Weekly Friday evening Shabbat services are held at 7:30 pm, except for the first week of the month (Shabbat Rishon) when they are at 7:00 pm. Shabbat Rishon is geared towards families with children in grades 3-7. We hold Shabbat Morning services every week (except during July). On many weeks, we celebrate B’nai Mitzvah. Approximately 45-50 students become Bar/Bat Mitzvah each year and they are typically doubled at a Shabbat morning service. Our Saturday morning Torah Study includes an abbreviated service. Monthly Tot Shabbat services for families with very young children typically attract about 150 people and serves as an important entryway for young families into our congregation.
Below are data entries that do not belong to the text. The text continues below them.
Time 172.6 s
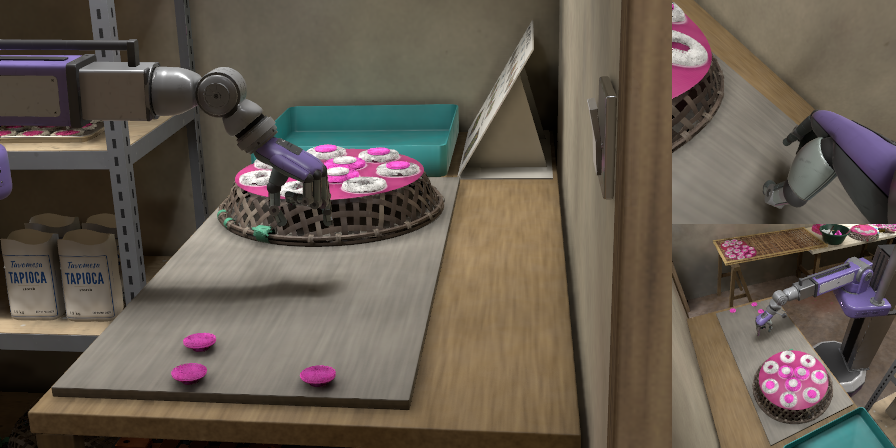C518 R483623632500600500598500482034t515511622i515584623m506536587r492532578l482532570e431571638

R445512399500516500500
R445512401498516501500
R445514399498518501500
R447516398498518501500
The congregation uses “Mishkan T’filah” prayer book for Shabbat worship. For Shabbat Rishon we use a special prayer book developed by Rabbi Hachen.
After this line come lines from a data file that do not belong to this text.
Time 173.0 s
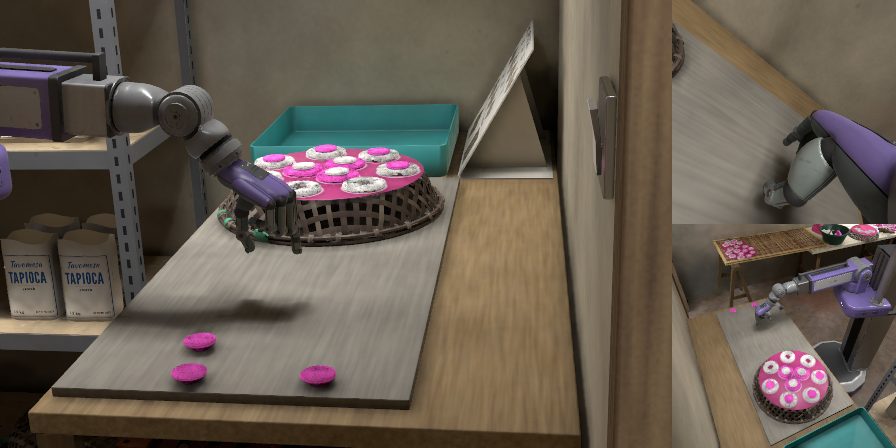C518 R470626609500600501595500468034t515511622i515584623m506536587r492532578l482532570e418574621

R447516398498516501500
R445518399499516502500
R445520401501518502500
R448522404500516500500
Because members come from very diverse backgrounds, we have tried to develop High Holy Day services that appeal to as many people/groups as possible. High Holy Day services at B’nai Shalom include four morning services on the first day of Rosh Hashanah and Yom Kippur. (One service is a capella with no choir; one service is geared towards families with children in grades 3-7, one service with adult choir participation and one service for families with children in grades K-2.) There are two simultaneous services for Kol Nidrei (one with instruments and one a capella). There is only one service on the first evening of Rosh Hashanah, the second day of Rosh Hashanah and the afternoon, Yizkor and N’ilah services of Yom Kippur. In addition, there is a children’s service in the afternoon of the first day of Rosh Hashanah and Yom Kippur geared to families with very young children.
We have evening and morning services on the first and last day of every festival. There is also a potluck dinner in the Sukkah on the first evening of Sukkot. Confirmation is held on Erev Shavuot. Yom Hashoah is observed with the greater Worcester community. In recent years this has been held at Clark University .
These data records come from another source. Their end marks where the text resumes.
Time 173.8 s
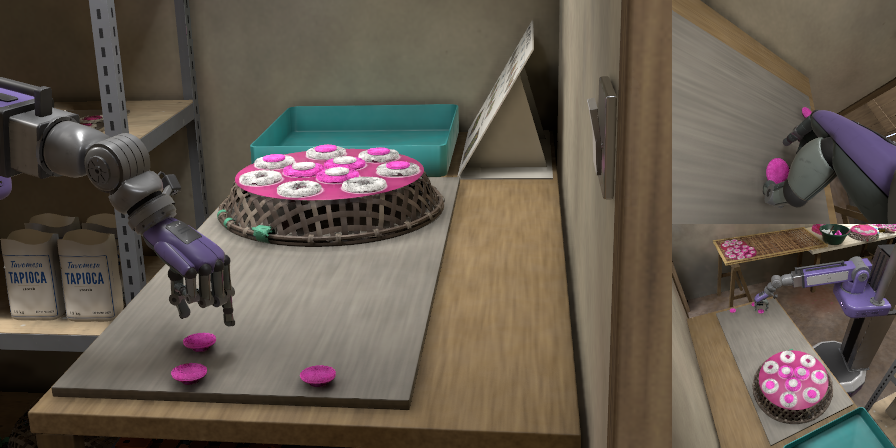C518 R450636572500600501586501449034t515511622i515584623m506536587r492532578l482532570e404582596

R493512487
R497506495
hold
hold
Social & Social Action Programs: Senior WAFTY (the local chapter of NFTY-NE) is a very active Chapter: there is also Junior WAFTY for students in grades 7-8, and Junior WAFTY "lite" for grades 5-6. The Yad B’Yad Committee serves as the caring committee for our B’nai Shalom community. The Social Action committee is involved in a number of projects throughout the year, including participation in a Northborough Meals program and annual Mitzvah Day. There are also community outreach programs aimed at helping the surrounding community. Music committee plans one or more special programs each year where nationally known Jewish musicians come to sing and teach. These programs may be part of a Friday night service or a Havdalah/coffee house on a Saturday night.
Our Sisterhood "captains" our Oneg hosts at our Friday night Onegs, and coordinates a number of Friday evening dinners before services, in addition to programming for their members. Brotherhood runs Cafe Shalom every Sunday morning during religious school where congregants can pick up a bagel and coffee and schmooze. They also sponsor our annual barbeque at the end of Religious School and hold monthly programs on Sunday morning.
Our Early Childhood Committee is very active; coordinating playgroups, monthly Tot Shabbat services, and a variety of holiday celebrations.